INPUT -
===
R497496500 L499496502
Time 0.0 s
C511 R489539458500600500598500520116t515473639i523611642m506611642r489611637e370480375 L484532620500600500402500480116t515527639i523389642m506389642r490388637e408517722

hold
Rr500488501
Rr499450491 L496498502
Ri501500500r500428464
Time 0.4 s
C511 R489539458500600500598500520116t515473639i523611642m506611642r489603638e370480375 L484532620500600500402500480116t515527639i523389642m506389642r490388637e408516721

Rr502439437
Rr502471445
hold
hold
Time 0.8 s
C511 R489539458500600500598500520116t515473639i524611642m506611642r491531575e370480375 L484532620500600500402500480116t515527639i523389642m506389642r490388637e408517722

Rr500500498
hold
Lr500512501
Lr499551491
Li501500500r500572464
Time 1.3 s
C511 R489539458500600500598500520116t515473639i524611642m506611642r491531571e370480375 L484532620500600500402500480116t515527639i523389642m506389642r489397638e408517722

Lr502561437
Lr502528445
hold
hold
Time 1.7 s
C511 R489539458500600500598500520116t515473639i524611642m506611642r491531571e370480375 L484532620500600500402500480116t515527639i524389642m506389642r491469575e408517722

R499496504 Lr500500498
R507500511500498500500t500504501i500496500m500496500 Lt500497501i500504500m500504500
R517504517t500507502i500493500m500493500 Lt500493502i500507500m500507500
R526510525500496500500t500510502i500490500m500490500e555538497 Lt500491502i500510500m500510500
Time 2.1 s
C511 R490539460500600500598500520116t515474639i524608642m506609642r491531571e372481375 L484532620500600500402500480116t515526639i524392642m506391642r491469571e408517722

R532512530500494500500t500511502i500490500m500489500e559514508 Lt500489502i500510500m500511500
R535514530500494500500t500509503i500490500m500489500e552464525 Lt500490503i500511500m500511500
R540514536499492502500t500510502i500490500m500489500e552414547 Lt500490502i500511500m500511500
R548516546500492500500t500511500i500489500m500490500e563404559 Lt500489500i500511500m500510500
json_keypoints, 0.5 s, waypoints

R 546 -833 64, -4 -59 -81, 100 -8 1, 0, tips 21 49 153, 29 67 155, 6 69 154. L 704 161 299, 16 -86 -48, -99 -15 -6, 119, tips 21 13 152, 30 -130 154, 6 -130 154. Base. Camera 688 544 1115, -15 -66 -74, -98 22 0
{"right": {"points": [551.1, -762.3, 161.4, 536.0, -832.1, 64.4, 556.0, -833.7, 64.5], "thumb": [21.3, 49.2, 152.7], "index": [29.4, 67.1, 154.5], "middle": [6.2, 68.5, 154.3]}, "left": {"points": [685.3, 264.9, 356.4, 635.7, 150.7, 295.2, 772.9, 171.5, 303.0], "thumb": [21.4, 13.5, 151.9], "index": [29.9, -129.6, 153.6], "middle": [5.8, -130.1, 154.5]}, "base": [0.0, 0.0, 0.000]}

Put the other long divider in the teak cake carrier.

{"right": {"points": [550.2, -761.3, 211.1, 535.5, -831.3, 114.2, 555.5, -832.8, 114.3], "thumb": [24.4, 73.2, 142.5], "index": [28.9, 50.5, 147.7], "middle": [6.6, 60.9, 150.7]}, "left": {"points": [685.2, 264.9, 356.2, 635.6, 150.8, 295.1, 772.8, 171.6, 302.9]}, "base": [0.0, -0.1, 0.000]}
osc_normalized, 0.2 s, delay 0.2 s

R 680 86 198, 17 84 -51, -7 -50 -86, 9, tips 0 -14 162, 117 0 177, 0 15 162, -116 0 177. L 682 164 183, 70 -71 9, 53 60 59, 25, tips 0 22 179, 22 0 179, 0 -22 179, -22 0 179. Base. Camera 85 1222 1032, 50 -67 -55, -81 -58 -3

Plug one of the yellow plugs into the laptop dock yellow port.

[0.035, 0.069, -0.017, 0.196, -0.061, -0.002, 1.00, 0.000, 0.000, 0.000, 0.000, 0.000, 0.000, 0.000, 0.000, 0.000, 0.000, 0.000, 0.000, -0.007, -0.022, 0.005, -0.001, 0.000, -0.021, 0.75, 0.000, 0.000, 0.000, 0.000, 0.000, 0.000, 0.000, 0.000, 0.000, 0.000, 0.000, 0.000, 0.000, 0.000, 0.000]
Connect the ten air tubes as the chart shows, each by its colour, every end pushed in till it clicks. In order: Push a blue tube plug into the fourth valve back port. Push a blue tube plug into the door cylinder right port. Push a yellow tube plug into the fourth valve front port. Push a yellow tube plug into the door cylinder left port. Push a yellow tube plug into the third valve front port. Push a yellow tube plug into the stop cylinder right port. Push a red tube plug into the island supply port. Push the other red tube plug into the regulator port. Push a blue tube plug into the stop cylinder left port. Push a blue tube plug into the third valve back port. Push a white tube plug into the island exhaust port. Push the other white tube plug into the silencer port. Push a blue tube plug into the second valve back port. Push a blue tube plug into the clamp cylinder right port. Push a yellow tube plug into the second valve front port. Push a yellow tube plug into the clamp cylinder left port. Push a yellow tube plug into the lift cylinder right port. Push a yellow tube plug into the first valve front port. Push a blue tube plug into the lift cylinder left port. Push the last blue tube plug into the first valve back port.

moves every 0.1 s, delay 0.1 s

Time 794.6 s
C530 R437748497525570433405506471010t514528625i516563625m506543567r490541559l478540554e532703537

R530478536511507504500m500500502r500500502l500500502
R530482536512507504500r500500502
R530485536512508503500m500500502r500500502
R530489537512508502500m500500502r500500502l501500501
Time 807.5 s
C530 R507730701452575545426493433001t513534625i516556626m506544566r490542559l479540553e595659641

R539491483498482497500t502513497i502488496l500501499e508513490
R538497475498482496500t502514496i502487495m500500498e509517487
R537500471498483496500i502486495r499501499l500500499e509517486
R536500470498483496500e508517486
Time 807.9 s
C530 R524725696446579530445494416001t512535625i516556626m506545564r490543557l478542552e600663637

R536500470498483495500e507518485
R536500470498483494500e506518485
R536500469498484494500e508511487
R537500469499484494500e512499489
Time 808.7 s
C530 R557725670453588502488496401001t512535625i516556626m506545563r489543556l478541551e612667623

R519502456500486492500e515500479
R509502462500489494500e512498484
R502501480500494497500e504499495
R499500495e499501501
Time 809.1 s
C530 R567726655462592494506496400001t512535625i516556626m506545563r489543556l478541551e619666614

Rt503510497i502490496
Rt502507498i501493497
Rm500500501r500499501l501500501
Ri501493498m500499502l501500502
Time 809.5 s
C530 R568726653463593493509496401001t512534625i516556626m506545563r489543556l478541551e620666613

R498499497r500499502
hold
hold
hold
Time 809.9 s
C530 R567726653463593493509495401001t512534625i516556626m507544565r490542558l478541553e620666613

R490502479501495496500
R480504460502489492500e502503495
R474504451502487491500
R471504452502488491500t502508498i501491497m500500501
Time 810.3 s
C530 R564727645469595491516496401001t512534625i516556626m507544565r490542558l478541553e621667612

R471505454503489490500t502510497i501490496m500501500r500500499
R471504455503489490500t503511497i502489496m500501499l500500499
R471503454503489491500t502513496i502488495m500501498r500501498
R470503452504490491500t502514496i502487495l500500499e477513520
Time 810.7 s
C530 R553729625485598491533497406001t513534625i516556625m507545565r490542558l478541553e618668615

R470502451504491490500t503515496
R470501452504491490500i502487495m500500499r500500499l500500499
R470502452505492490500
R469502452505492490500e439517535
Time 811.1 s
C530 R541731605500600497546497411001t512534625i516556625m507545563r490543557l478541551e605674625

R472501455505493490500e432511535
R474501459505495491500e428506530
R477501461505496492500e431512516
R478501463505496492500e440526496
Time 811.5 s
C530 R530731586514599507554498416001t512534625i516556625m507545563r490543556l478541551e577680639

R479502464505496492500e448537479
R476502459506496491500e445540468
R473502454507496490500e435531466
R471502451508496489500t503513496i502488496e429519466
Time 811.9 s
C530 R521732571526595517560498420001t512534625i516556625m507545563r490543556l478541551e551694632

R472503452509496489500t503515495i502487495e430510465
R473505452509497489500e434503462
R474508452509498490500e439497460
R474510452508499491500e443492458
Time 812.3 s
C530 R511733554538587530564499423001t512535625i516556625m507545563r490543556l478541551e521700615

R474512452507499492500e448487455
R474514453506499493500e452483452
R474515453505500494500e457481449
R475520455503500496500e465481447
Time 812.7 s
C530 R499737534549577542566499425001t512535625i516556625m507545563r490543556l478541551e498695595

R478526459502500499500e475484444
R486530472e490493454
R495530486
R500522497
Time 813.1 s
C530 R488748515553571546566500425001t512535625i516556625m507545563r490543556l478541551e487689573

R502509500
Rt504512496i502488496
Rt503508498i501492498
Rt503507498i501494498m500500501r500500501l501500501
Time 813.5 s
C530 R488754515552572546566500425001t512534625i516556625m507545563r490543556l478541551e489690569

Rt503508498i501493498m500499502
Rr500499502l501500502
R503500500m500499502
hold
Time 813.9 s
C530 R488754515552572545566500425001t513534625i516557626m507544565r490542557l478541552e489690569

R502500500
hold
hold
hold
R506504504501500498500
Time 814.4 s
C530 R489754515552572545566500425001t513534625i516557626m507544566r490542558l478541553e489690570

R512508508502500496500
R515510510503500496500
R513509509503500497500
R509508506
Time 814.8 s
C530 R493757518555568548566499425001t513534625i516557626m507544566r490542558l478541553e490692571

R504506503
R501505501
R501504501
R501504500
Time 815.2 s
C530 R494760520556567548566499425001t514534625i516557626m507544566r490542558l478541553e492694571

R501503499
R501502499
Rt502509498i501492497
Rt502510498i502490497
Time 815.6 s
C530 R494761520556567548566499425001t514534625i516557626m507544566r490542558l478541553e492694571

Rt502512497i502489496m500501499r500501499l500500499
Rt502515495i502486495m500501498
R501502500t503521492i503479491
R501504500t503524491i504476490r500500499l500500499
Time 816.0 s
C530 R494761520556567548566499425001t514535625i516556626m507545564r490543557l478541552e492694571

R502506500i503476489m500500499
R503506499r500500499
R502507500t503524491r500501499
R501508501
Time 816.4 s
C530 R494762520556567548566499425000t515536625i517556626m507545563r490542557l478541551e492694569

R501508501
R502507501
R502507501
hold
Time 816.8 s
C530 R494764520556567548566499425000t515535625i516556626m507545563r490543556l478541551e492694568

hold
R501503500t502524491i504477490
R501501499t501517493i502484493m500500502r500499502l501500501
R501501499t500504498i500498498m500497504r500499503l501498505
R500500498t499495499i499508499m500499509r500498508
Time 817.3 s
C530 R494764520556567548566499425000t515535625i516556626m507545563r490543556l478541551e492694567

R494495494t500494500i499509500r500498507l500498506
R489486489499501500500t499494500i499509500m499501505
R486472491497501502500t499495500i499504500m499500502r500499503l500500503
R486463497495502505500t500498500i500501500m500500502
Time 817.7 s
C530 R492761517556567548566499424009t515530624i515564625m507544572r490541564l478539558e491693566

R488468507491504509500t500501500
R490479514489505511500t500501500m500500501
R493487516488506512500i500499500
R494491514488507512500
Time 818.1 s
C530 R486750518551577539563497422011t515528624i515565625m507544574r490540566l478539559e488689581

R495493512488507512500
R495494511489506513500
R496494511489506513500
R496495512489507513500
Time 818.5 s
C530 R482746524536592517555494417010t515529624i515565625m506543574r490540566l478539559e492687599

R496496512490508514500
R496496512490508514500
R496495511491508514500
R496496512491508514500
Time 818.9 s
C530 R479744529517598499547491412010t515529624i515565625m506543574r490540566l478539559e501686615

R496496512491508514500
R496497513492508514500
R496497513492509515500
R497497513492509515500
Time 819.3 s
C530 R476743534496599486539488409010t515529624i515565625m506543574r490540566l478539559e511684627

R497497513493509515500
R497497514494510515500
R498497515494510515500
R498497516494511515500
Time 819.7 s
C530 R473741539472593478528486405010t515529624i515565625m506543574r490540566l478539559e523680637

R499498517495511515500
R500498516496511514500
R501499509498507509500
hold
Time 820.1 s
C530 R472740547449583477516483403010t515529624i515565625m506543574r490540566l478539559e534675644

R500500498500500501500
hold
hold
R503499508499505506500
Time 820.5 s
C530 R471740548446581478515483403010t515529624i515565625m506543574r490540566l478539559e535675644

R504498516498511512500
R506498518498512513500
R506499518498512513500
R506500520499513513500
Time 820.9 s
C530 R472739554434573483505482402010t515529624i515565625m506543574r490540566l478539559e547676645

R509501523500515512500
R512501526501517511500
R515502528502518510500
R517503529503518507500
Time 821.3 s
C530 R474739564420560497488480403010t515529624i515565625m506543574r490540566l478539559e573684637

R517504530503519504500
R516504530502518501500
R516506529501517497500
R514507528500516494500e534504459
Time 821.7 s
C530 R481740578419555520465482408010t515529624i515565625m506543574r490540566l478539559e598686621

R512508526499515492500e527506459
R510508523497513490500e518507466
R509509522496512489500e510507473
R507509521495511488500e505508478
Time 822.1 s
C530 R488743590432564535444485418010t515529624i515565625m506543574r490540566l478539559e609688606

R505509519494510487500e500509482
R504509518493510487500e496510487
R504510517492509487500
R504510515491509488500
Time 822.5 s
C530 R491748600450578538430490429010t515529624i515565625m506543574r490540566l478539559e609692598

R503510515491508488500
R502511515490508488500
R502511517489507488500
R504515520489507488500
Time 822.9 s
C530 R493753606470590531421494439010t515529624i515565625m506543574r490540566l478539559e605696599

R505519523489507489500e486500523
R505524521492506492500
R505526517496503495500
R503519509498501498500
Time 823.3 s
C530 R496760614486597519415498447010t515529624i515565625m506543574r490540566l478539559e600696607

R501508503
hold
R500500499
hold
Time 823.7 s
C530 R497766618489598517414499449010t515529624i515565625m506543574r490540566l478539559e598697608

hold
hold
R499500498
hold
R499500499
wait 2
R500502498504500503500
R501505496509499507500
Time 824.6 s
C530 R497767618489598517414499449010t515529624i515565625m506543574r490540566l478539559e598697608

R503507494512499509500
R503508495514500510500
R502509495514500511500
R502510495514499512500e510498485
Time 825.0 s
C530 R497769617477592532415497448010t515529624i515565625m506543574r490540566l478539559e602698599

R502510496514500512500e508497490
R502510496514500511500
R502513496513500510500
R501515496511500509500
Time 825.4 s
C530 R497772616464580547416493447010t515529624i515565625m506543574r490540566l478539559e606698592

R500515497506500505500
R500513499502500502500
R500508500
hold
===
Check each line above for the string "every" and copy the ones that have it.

Connect the ten air tubes as the chart shows, each by its colour, every end pushed in till it clicks. In order: Push a blue tube plug into the fourth valve back port. Push a blue tube plug into the door cylinder right port. Push a yellow tube plug into the fourth valve front port. Push a yellow tube plug into the door cylinder left port. Push a yellow tube plug into the third valve front port. Push a yellow tube plug into the stop cylinder right port. Push a red tube plug into the island supply port. Push the other red tube plug into the regulator port. Push a blue tube plug into the stop cylinder left port. Push a blue tube plug into the third valve back port. Push a white tube plug into the island exhaust port. Push the other white tube plug into the silencer port. Push a blue tube plug into the second valve back port. Push a blue tube plug into the clamp cylinder right port. Push a yellow tube plug into the second valve front port. Push a yellow tube plug into the clamp cylinder left port. Push a yellow tube plug into the lift cylinder right port. Push a yellow tube plug into the first valve front port. Push a blue tube plug into the lift cylinder left port. Push the last blue tube plug into the first valve back port.
moves every 0.1 s, delay 0.1 s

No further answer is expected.